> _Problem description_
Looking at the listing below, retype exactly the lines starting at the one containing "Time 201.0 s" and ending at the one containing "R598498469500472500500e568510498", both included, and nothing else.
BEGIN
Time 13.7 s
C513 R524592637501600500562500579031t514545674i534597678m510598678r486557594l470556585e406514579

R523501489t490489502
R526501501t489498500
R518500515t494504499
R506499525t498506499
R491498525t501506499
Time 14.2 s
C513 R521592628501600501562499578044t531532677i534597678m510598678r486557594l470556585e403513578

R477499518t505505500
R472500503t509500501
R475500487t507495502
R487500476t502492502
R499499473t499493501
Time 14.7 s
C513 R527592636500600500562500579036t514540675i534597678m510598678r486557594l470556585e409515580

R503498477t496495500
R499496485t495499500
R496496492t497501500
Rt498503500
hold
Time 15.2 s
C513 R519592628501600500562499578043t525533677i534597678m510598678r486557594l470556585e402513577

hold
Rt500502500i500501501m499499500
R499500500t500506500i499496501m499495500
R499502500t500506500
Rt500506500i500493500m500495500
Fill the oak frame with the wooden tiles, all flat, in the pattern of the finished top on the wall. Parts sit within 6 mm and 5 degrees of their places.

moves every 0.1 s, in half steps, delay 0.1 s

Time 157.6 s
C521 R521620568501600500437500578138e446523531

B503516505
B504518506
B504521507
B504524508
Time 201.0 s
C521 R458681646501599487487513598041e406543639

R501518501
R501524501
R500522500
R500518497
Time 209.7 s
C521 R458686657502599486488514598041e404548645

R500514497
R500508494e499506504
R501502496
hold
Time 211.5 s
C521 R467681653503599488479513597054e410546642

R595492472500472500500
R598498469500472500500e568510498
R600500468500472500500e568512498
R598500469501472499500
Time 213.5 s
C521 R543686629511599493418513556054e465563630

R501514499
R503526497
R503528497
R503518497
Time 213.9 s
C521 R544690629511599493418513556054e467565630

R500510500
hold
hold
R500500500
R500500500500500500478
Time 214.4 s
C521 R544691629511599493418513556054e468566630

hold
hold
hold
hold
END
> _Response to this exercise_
Time 201.0 s
C521 R458681646501599487487513598041e406543639

R501518501
R501524501
R500522500
R500518497
Time 209.7 s
C521 R458686657502599486488514598041e404548645

R500514497
R500508494e499506504
R501502496
hold
Time 211.5 s
C521 R467681653503599488479513597054e410546642

R595492472500472500500
R598498469500472500500e568510498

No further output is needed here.